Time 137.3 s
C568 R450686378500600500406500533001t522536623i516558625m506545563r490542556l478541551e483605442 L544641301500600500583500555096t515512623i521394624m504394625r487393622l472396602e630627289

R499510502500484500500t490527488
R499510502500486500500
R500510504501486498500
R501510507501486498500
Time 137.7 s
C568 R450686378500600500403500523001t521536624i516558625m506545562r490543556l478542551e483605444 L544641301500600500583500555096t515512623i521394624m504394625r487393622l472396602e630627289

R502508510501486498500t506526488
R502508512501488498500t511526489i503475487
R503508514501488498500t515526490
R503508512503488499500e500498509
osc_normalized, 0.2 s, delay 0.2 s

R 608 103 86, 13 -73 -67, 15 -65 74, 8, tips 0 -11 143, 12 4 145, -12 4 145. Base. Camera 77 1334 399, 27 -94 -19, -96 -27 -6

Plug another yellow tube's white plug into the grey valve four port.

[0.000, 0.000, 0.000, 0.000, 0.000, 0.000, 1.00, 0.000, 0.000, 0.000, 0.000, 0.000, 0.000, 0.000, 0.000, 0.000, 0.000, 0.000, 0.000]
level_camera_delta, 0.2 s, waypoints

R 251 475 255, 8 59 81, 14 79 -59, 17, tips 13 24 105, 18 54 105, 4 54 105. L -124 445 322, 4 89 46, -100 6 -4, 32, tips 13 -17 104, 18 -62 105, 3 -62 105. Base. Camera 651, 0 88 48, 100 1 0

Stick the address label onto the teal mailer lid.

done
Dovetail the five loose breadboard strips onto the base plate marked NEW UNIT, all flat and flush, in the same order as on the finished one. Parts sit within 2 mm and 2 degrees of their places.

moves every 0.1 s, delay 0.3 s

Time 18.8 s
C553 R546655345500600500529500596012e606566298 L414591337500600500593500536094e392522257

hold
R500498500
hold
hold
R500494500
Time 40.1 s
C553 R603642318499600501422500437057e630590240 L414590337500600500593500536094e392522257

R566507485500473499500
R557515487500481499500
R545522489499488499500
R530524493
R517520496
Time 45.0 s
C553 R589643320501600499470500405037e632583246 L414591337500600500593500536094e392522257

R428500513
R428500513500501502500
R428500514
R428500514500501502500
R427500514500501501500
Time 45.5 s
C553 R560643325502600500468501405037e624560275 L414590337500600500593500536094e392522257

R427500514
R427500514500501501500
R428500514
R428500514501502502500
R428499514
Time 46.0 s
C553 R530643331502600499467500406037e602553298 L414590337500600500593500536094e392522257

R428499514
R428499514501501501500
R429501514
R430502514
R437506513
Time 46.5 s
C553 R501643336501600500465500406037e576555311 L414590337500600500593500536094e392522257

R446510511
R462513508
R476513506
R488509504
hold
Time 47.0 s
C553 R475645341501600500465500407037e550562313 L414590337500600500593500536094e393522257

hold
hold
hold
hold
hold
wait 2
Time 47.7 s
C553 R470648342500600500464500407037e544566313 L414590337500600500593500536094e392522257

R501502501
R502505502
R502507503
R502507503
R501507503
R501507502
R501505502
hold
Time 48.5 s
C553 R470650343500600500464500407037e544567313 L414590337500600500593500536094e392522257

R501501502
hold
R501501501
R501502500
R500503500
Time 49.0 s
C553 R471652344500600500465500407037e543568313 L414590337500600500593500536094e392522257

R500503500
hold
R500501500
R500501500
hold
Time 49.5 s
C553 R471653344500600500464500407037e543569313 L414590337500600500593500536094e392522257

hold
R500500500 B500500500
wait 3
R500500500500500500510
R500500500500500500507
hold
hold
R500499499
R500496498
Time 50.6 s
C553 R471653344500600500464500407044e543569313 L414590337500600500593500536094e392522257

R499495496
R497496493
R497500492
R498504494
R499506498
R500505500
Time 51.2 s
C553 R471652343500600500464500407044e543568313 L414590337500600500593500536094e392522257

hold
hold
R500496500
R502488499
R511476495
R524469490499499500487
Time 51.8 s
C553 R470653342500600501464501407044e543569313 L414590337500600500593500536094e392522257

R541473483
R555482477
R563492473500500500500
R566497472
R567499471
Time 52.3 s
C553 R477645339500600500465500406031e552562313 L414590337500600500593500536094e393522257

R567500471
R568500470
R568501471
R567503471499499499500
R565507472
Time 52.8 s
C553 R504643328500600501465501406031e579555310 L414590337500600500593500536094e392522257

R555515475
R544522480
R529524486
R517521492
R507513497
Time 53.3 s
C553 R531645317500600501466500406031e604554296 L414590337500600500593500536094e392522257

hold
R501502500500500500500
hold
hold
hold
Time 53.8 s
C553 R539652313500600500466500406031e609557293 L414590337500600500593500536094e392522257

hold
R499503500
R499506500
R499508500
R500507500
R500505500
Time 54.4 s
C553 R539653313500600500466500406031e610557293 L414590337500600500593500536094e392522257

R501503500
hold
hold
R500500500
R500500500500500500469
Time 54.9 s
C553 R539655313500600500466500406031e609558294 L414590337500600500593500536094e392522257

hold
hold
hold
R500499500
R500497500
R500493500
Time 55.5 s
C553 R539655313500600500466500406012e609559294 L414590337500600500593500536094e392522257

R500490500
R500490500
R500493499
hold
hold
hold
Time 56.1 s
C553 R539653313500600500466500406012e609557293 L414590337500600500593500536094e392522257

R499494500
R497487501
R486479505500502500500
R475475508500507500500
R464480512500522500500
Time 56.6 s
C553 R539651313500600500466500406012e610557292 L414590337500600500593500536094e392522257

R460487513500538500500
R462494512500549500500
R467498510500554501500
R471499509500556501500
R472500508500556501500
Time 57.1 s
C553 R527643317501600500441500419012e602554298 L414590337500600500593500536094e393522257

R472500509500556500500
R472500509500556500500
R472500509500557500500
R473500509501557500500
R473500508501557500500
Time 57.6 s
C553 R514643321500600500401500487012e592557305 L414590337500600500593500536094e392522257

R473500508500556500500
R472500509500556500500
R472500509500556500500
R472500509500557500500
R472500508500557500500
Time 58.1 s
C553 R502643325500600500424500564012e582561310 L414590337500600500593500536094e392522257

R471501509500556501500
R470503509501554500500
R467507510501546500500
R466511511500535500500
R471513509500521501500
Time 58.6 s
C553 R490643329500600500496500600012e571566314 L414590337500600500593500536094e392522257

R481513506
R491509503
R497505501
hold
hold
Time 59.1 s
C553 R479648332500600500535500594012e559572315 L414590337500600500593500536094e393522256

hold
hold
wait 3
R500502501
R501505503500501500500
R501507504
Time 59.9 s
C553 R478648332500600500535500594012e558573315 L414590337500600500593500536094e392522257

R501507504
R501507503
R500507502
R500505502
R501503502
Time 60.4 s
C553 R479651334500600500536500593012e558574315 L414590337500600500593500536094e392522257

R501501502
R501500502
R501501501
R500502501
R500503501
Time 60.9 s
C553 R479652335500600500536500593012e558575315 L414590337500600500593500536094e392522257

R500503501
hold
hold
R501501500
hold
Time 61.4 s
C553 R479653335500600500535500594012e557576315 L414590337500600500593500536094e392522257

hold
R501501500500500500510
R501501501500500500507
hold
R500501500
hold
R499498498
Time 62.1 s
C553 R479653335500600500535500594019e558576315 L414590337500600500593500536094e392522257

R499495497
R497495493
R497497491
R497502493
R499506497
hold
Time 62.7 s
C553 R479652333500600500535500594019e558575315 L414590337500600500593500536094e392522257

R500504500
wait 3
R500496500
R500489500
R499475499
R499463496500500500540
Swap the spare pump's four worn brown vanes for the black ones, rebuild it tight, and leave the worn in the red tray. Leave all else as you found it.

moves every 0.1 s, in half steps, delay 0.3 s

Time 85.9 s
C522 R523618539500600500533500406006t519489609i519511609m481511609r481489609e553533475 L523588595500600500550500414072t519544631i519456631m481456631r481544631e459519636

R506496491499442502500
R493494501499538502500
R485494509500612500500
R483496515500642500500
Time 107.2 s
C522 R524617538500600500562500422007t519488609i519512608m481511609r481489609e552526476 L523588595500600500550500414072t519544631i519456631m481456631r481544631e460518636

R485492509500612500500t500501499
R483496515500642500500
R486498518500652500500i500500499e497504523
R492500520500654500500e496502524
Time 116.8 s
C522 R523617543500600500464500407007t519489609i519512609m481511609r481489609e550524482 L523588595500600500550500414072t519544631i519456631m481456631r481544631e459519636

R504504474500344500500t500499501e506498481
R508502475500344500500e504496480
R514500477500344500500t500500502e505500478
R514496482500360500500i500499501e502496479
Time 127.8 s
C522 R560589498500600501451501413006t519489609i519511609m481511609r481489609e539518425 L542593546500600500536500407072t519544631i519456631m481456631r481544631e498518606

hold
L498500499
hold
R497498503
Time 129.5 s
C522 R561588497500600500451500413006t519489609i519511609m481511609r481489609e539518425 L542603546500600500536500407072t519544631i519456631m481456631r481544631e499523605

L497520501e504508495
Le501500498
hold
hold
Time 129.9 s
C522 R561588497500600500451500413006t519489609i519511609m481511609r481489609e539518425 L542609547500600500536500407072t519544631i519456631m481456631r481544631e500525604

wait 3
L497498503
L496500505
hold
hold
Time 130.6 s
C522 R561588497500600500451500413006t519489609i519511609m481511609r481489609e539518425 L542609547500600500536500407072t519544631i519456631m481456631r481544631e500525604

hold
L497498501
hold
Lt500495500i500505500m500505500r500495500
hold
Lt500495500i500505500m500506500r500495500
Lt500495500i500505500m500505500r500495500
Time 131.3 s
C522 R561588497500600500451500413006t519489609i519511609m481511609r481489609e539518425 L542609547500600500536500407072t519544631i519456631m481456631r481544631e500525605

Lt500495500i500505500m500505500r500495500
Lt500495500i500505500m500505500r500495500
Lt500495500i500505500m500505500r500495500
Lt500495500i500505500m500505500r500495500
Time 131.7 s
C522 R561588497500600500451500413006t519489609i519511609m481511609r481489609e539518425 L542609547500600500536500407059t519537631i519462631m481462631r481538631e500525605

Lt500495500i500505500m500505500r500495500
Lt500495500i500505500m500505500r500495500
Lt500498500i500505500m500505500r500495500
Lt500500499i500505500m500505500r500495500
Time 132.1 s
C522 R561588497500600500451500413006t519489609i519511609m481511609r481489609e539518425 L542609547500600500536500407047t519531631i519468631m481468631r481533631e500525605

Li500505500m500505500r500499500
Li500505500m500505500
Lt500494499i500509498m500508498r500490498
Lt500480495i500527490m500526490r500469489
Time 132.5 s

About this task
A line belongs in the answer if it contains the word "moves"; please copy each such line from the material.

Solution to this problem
moves every 0.1 s, delay 0.3 s
moves every 0.1 s, in half steps, delay 0.3 s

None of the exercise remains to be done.